Nous poursuivîmes notre chemin jusqu’à une auberge voisine, où tout avait été préparé pour que nous y passions la nuit. Il suffit à l’aubergiste — gent fort friponne en tout lieu — de voir nos têtes, les pansements et les armes, pour devenir aussi empressé et obséquieux que si nous eussions été grands d’Espagne. De sorte qu’il y eut du vin de Xérès et de Sanlúcar pour tout le monde, du feu pour sécher les vêtements et des mets abondants dont nous ne laissâmes pas une miette, car tout ce carnage nous avait creusé l’estomac. Les pichets et le cabri rôti se rendirent sans conditions au bras séculier, et nous terminâmes en rendant hommage aux camarades morts et aux étincelantes pièces d’or que chacun vit empiler devant lui sur la table, apportées avant l’aube par l’homme aux moustaches rousses qu’accompagnait un chirurgien qui soigna nos blessés, nettoya ma côte cassée en me faisant deux coutures sur la plaie, avant d’y appliquer un onguent et un pansement neuf et propre. Peu à peu, les hommes s’endormirent dans les vapeurs du vin.
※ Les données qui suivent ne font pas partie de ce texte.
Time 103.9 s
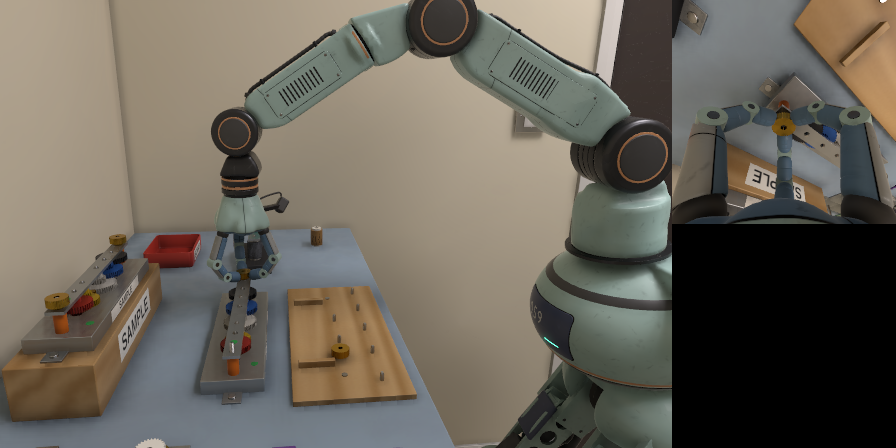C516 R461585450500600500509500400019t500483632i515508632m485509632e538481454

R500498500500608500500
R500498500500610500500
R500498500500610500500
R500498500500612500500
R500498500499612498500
De temps à autre, le Gaucher ou le Portugais se plaignaient de leurs blessures, ou l’on entendait les ronflements de Copons, qui dormait sur une natte avec la même sérénité que celle que je lui avais vue dans la boue des tranchées des Flandres.
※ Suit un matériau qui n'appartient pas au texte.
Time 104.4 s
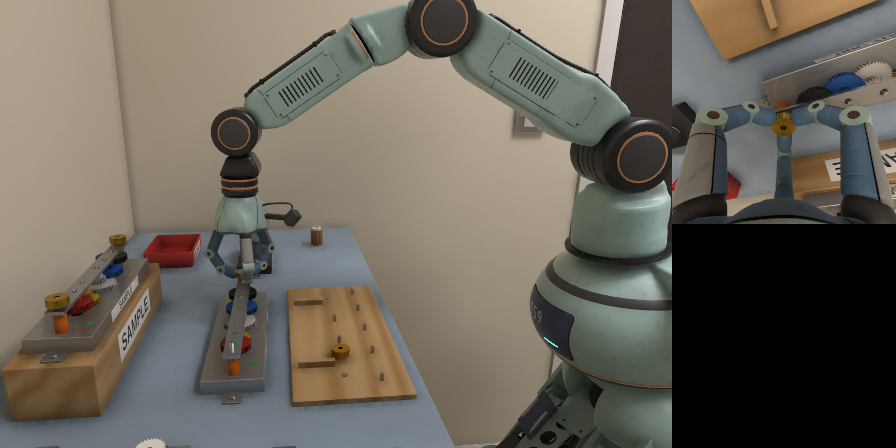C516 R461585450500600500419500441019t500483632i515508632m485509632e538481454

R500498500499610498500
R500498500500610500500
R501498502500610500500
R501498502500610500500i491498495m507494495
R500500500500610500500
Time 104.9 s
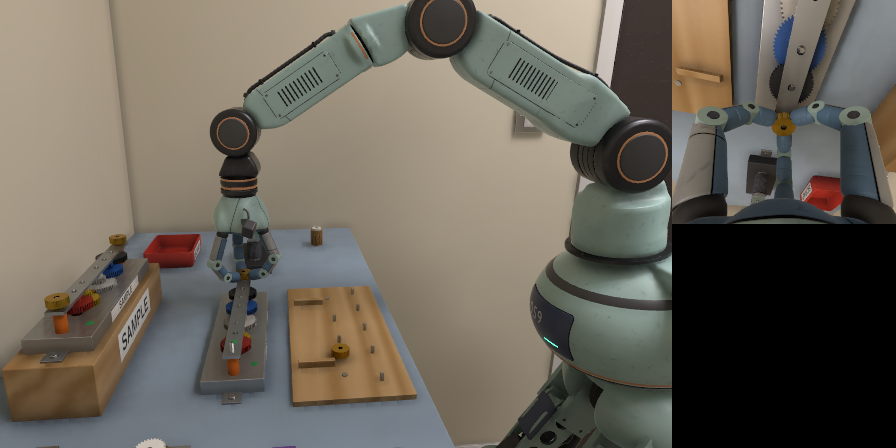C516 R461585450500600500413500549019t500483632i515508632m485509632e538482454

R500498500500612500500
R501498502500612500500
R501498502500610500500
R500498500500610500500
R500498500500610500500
Quant à moi, la douleur de ma blessure m’empêcha de trouver le sommeil. C’était la première de ma vie, et ce serait mensonge de nier que cette douleur me procurait un orgueil inconnu et inexprimable. Aujourd’hui, avec le passage des ans, j’ai d’autres marques dans le corps et dans la mémoire ; celle-là n’est juste qu’un trait presque imperceptible sur ma peau, minuscule en comparaison de celle de Rocroi, ou de celle que me fit la dague d’Angelica d’Alquézar ; mais je passe parfois les doigts dessus et je me souviens, comme si c’était hier, de la nuit sur la barre de Sanlúcar, de la mêlée sur le pont du Niklaasbergen et du sang du Brave des Galions tachant de rouge l’or du roi. Je n’oublie pas non plus le capitaine Alatriste, tel que je le vis ce matin-là où la douleur m’empêchait de dormir : assis sur un tabouret, dos au mur, regardant l’aube grise pénétrer par la fenêtre, buvant du vin lentement et méthodiquement, comme je l’ai vu faire si souvent, jusqu’au moment où ses yeux semblèrent devenir de verre opaque, son profil aquilin s’inclina doucement sur sa poitrine et où le sommeil, une léthargie semblable à la mort, s’empara de son corps et de sa conscience. Et j’avais vécu assez longtemps avec lui pour deviner que, même dans ses rêves, Diego Alatriste continuait de se déplacer dans ce désert personnel qu’était sa vie, taciturne, solitaire et égoïste, fermé à tout ce qui n’était pas l’indifférence lucide de l’homme qui sait combien est étroite la distance qui sépare la vie de la mort. De l’homme qui tue par métier pour conserver sa peau, pour manger à sa faim. Pour suivre, résigné, les règles de l’étrange jeu : le vieux rituel auquel les êtres comme lui se voient condamnés depuis que le monde existe. Le reste, haine, passions, drapeaux, n’avait rien à voir avec cela. Il eût été plus supportable, sans doute, qu’au lieu de l’amère lucidité qui imprégnait chacun de ses gestes, chacune de ses pensées, le capitaine Alatriste eût joui des dons magnifiques de la stupidité, du fanatisme ou de la méchanceté. Parce que seuls les stupides, les fanatiques et les canailles vivent libres de rêves, ou de remords.